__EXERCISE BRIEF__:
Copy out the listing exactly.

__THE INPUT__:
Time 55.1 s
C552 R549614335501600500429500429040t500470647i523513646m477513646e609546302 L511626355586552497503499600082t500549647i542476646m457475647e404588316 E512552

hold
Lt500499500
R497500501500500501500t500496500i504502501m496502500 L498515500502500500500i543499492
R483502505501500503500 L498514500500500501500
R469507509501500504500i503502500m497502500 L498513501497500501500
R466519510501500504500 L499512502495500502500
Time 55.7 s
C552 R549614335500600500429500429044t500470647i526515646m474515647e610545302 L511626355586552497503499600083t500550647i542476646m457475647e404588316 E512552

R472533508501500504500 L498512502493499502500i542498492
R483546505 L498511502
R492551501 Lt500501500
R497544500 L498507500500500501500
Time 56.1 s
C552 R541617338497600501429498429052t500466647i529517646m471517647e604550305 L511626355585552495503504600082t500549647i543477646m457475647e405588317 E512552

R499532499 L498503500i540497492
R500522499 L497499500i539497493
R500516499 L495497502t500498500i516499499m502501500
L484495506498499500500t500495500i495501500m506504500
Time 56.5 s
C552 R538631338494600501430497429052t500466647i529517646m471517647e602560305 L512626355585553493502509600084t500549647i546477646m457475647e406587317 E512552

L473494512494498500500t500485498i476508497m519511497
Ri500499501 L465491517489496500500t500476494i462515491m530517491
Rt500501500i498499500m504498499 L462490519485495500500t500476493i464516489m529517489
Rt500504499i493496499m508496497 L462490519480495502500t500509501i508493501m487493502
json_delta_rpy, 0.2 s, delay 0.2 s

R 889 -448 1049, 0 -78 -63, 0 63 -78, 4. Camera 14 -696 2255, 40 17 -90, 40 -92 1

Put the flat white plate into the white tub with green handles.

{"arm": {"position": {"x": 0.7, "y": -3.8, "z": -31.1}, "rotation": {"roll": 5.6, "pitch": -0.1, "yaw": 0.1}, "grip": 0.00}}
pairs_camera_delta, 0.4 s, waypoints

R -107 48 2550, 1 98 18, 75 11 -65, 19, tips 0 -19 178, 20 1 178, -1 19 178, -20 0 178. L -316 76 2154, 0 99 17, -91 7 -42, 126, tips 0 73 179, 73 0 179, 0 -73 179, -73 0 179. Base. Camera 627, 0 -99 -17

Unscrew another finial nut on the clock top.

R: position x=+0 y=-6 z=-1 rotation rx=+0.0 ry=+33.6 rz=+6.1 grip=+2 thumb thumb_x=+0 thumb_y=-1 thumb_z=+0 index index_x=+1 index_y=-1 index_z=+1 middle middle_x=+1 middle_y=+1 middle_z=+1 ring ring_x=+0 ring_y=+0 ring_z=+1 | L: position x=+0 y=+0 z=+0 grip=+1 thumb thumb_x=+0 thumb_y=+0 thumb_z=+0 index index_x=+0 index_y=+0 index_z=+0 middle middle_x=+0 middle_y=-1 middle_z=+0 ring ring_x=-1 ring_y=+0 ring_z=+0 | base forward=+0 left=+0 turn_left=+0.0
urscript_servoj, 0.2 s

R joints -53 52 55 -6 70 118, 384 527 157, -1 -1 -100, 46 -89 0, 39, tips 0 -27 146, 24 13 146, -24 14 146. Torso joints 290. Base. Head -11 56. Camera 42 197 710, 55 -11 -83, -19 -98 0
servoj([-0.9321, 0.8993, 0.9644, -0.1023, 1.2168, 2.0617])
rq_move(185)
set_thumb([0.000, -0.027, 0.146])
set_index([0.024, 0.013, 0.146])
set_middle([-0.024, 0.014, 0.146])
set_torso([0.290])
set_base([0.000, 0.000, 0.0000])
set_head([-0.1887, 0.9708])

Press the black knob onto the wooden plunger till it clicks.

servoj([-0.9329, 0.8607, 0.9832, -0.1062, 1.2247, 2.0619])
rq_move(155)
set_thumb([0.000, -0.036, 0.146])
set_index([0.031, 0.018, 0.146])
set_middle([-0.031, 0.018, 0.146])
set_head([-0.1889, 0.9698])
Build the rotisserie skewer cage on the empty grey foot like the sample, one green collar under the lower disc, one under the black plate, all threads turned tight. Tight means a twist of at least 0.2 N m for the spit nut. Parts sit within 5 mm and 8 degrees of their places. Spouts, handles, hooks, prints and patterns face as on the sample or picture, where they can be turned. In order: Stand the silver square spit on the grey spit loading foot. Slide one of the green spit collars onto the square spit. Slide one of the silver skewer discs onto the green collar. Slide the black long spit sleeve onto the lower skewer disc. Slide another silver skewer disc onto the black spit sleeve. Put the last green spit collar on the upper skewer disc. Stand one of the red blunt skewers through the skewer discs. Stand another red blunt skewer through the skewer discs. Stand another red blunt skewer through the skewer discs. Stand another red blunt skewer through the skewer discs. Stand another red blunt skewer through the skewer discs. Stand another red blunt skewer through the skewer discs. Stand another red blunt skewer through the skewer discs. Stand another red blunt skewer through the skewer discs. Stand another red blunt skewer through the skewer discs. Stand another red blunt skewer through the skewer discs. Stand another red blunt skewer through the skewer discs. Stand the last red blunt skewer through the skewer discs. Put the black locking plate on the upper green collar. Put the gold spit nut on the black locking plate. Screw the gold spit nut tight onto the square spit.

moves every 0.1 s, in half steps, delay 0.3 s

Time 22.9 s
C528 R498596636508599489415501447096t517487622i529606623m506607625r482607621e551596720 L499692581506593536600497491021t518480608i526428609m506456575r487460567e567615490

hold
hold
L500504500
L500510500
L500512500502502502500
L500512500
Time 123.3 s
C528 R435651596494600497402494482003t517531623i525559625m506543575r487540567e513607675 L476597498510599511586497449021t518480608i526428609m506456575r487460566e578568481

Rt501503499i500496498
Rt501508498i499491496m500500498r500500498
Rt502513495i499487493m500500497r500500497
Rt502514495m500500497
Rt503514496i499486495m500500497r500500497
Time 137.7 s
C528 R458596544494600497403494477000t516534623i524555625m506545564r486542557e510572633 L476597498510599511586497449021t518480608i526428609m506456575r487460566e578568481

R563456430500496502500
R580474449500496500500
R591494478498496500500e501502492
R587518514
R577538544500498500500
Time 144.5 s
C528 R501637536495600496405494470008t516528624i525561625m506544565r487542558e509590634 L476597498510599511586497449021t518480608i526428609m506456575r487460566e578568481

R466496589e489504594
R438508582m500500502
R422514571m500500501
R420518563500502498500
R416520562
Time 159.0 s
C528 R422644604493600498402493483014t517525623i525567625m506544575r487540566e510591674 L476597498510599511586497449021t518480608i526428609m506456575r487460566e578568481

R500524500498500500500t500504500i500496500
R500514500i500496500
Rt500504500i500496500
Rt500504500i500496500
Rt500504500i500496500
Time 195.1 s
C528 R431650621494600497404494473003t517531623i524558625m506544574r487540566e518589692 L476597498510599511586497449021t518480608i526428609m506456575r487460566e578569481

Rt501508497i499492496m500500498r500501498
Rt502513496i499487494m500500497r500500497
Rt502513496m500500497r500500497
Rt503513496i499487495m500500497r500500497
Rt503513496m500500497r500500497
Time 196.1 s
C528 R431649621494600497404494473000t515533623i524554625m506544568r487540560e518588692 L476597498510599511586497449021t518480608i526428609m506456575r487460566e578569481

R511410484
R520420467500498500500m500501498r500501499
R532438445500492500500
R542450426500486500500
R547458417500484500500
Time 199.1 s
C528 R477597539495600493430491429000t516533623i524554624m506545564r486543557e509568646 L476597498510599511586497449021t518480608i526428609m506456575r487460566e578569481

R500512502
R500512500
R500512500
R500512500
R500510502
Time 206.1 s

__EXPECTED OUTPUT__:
Time 55.1 s
C552 R549614335501600500429500429040t500470647i523513646m477513646e609546302 L511626355586552497503499600082t500549647i542476646m457475647e404588316 E512552

hold
Lt500499500
R497500501500500501500t500496500i504502501m496502500 L498515500502500500500i543499492
R483502505501500503500 L498514500500500501500
R469507509501500504500i503502500m497502500 L498513501497500501500
R466519510501500504500 L499512502495500502500
Time 55.7 s
C552 R549614335500600500429500429044t500470647i526515646m474515647e610545302 L511626355586552497503499600083t500550647i542476646m457475647e404588316 E512552

R472533508501500504500 L498512502493499502500i542498492
R483546505 L498511502
R492551501 Lt500501500
R497544500 L498507500500500501500
Time 56.1 s
C552 R541617338497600501429498429052t500466647i529517646m471517647e604550305 L511626355585552495503504600082t500549647i543477646m457475647e405588317 E512552

R499532499 L498503500i540497492
R500522499 L497499500i539497493
R500516499 L495497502t500498500i516499499m502501500
L484495506498499500500t500495500i495501500m506504500
Time 56.5 s
C552 R538631338494600501430497429052t500466647i529517646m471517647e602560305 L512626355585553493502509600084t500549647i546477646m457475647e406587317 E512552

L473494512494498500500t500485498i476508497m519511497
Ri500499501 L465491517489496500500t500476494i462515491m530517491
Rt500501500i498499500m504498499 L462490519485495500500t500476493i464516489m529517489
Rt500504499i493496499m508496497 L462490519480495502500t500509501i508493501m487493502
json_delta_rpy, 0.2 s, delay 0.2 s

R 889 -448 1049, 0 -78 -63, 0 63 -78, 4. Camera 14 -696 2255, 40 17 -90, 40 -92 1

Put the flat white plate into the white tub with green handles.

{"arm": {"position": {"x": 0.7, "y": -3.8, "z": -31.1}, "rotation": {"roll": 5.6, "pitch": -0.1, "yaw": 0.1}, "grip": 0.00}}
pairs_camera_delta, 0.4 s, waypoints

R -107 48 2550, 1 98 18, 75 11 -65, 19, tips 0 -19 178, 20 1 178, -1 19 178, -20 0 178. L -316 76 2154, 0 99 17, -91 7 -42, 126, tips 0 73 179, 73 0 179, 0 -73 179, -73 0 179. Base. Camera 627, 0 -99 -17

Unscrew another finial nut on the clock top.

R: position x=+0 y=-6 z=-1 rotation rx=+0.0 ry=+33.6 rz=+6.1 grip=+2 thumb thumb_x=+0 thumb_y=-1 thumb_z=+0 index index_x=+1 index_y=-1 index_z=+1 middle middle_x=+1 middle_y=+1 middle_z=+1 ring ring_x=+0 ring_y=+0 ring_z=+1 | L: position x=+0 y=+0 z=+0 grip=+1 thumb thumb_x=+0 thumb_y=+0 thumb_z=+0 index index_x=+0 index_y=+0 index_z=+0 middle middle_x=+0 middle_y=-1 middle_z=+0 ring ring_x=-1 ring_y=+0 ring_z=+0 | base forward=+0 left=+0 turn_left=+0.0
urscript_servoj, 0.2 s

R joints -53 52 55 -6 70 118, 384 527 157, -1 -1 -100, 46 -89 0, 39, tips 0 -27 146, 24 13 146, -24 14 146. Torso joints 290. Base. Head -11 56. Camera 42 197 710, 55 -11 -83, -19 -98 0
servoj([-0.9321, 0.8993, 0.9644, -0.1023, 1.2168, 2.0617])
rq_move(185)
set_thumb([0.000, -0.027, 0.146])
set_index([0.024, 0.013, 0.146])
set_middle([-0.024, 0.014, 0.146])
set_torso([0.290])
set_base([0.000, 0.000, 0.0000])
set_head([-0.1887, 0.9708])

Press the black knob onto the wooden plunger till it clicks.

servoj([-0.9329, 0.8607, 0.9832, -0.1062, 1.2247, 2.0619])
rq_move(155)
set_thumb([0.000, -0.036, 0.146])
set_index([0.031, 0.018, 0.146])
set_middle([-0.031, 0.018, 0.146])
set_head([-0.1889, 0.9698])
Build the rotisserie skewer cage on the empty grey foot like the sample, one green collar under the lower disc, one under the black plate, all threads turned tight. Tight means a twist of at least 0.2 N m for the spit nut. Parts sit within 5 mm and 8 degrees of their places. Spouts, handles, hooks, prints and patterns face as on the sample or picture, where they can be turned. In order: Stand the silver square spit on the grey spit loading foot. Slide one of the green spit collars onto the square spit. Slide one of the silver skewer discs onto the green collar. Slide the black long spit sleeve onto the lower skewer disc. Slide another silver skewer disc onto the black spit sleeve. Put the last green spit collar on the upper skewer disc. Stand one of the red blunt skewers through the skewer discs. Stand another red blunt skewer through the skewer discs. Stand another red blunt skewer through the skewer discs. Stand another red blunt skewer through the skewer discs. Stand another red blunt skewer through the skewer discs. Stand another red blunt skewer through the skewer discs. Stand another red blunt skewer through the skewer discs. Stand another red blunt skewer through the skewer discs. Stand another red blunt skewer through the skewer discs. Stand another red blunt skewer through the skewer discs. Stand another red blunt skewer through the skewer discs. Stand the last red blunt skewer through the skewer discs. Put the black locking plate on the upper green collar. Put the gold spit nut on the black locking plate. Screw the gold spit nut tight onto the square spit.

moves every 0.1 s, in half steps, delay 0.3 s

Time 22.9 s
C528 R498596636508599489415501447096t517487622i529606623m506607625r482607621e551596720 L499692581506593536600497491021t518480608i526428609m506456575r487460567e567615490

hold
hold
L500504500
L500510500
L500512500502502502500
L500512500
Time 123.3 s
C528 R435651596494600497402494482003t517531623i525559625m506543575r487540567e513607675 L476597498510599511586497449021t518480608i526428609m506456575r487460566e578568481

Rt501503499i500496498
Rt501508498i499491496m500500498r500500498
Rt502513495i499487493m500500497r500500497
Rt502514495m500500497
Rt503514496i499486495m500500497r500500497
Time 137.7 s
C528 R458596544494600497403494477000t516534623i524555625m506545564r486542557e510572633 L476597498510599511586497449021t518480608i526428609m506456575r487460566e578568481

R563456430500496502500
R580474449500496500500
R591494478498496500500e501502492
R587518514
R577538544500498500500
Time 144.5 s
C528 R501637536495600496405494470008t516528624i525561625m506544565r487542558e509590634 L476597498510599511586497449021t518480608i526428609m506456575r487460566e578568481

R466496589e489504594
R438508582m500500502
R422514571m500500501
R420518563500502498500
R416520562
Time 159.0 s
C528 R422644604493600498402493483014t517525623i525567625m506544575r487540566e510591674 L476597498510599511586497449021t518480608i526428609m506456575r487460566e578568481

R500524500498500500500t500504500i500496500
R500514500i500496500
Rt500504500i500496500
Rt500504500i500496500
Rt500504500i500496500
Time 195.1 s
C528 R431650621494600497404494473003t517531623i524558625m506544574r487540566e518589692 L476597498510599511586497449021t518480608i526428609m506456575r487460566e578569481

Rt501508497i499492496m500500498r500501498
Rt502513496i499487494m500500497r500500497
Rt502513496m500500497r500500497
Rt503513496i499487495m500500497r500500497
Rt503513496m500500497r500500497
Time 196.1 s
C528 R431649621494600497404494473000t515533623i524554625m506544568r487540560e518588692 L476597498510599511586497449021t518480608i526428609m506456575r487460566e578569481

R511410484
R520420467500498500500m500501498r500501499
R532438445500492500500
R542450426500486500500
R547458417500484500500
Time 199.1 s
C528 R477597539495600493430491429000t516533623i524554624m506545564r486543557e509568646 L476597498510599511586497449021t518480608i526428609m506456575r487460566e578569481

R500512502
R500512500
R500512500
R500512500
R500510502
Time 206.1 s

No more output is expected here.